After listening to the clownish Zandoli and his phony refrain, Spoiler is amused enough to decide to stay and check out the next singer on the program. Spoiler relates:

 

Well, I run and put down meh scooter
I say, well tonight I go dead with laughter
I heard they announce the Lord Elephant
So that make the Spoiler walk little more in front

The announcer said “Friends, this is calypso,
“The Lord Elephant will sing ‘Canaan Barrow'”
The calypsonian said “If you don’t mind,
“I would rather sing them ‘Jump in the Line'”

Then he started

“Jump in the line and wiggle your anatomy,
“Mother, advance to the front,
“Jump in the line and wiggle your anatomy”

 

“Canaan Barrow” was another hit calypso, sung by King Radio in1948 (some sources cite Lord Melody as the composer).
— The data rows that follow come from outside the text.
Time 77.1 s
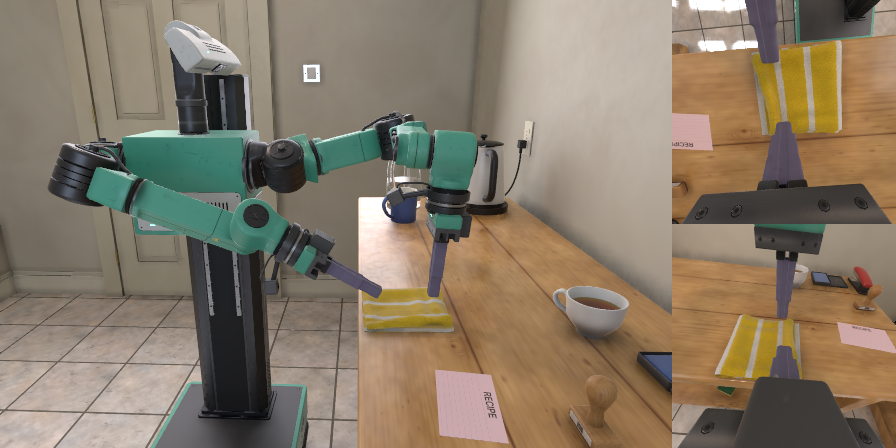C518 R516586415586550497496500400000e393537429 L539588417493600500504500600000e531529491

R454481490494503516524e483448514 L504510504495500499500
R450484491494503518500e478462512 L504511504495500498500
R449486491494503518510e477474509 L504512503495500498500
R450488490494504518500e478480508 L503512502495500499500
Its popularity gained it the status of “road march,” meaning its refrain was played and chanted in the carnival processions that year.

Lord Elephant has changed his mind, however. He now wants to sing the 1946 road march “Jump in the Line,” often attributed to Lord Kitchener. Its refrain and variants of it have been used in so many versions around the Caribbean (and on Belafonte’s massive hit album Jump Up Calypso for that matter) that it almost seems to have been born right into – or out of – the public domain. The words following the title usually go, “shake [or rock/wag] your body in time.” But Elephant, or perhaps the police or the patrons of the venue, deems that line too unsophisticated for the respectable crowd. So Elephant employs his poetical skills and comes up with… a stylish alternative. Again, Spoiler falls to the ground in heaps of laughter. And on it goes. One after the other, the calypso copycats fail miserably with their ridiculous accents and vain attempts to sing “decent” enough to keep potential censors at peace. Spoiler sure did have a ball that night.
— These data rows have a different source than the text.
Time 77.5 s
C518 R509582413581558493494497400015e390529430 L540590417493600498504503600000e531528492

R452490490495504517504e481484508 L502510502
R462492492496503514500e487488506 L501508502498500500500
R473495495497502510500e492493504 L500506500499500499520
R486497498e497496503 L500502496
As within the world of pop and rock stardom, alcohol was an ingrained element in the calypso community. Social drinking in the calypso and carnival season easily turned social calypsonians into solitary rumshop frequenters off-season, and Spoiler was by all accounts one of them. Mighty Sparrow (by now the king of all calypso kings) said of Spoiler that he was “one of the greatest calypsonians ever and I have never seen him sober a day in my life.” Throughout the fifties, Spoiler went on to produce some of the most imaginative calypsos ever written: tales about cat brain transplants and twin brothers, sleepwalkers and stalking shadows, female police officers and magistrates trying themselves, cases of canny backwards talking and extremely bad spelling. But years of intensive drinking finally took its toll on the bard. Spoiler died at 34 years old, on Christmas Eve 1960. He was buried at the Woodbrook Cemetary in St. James.

He did, however, return in 1981, when Noble-prized author Derek Walcott let the “Hot Boy” lend Spoiler two weeks’ leave from Hell, where all calypsonians are bound to end up – if you take their own word for it. Spoiler consoled his fans that he was still heeding the call of his youth: “I decompose but I composing still.”

– Lord Investor

Mighty Spoiler – Social Calypsonians

Notes
Label: Sagomes
Issue Number: SG 159
Matrix Number: SG 170 B

6 thoughts on “Mighty Spoiler – Social Calypsonians

  1. This has to be one of the best blogs I’ve come across in a long time. There’s nothing like reading good long-form essays (or even deep short-form ones) on great music that has largely been forgotten.

    I’m actually a student of Mark Lewis’, who recommended your blog highly. I can see why!

  2. ThIs is Calypso History month in Trinidad. To celebrate, I have sent for publication In a daily
    One of Spoiler’s calypsos every week. There were, up to now, Social calypsoians. and Believe it or not. The other two are still to be chosen. He did close to 40 recorded songs. Plus another 10,
    Including a commercial.

  3. I should explain “Social” in our terms refer to those who are either “high class” or playing they are,
    “ putting on airs” playing social, in this case, not speaking like regular folks.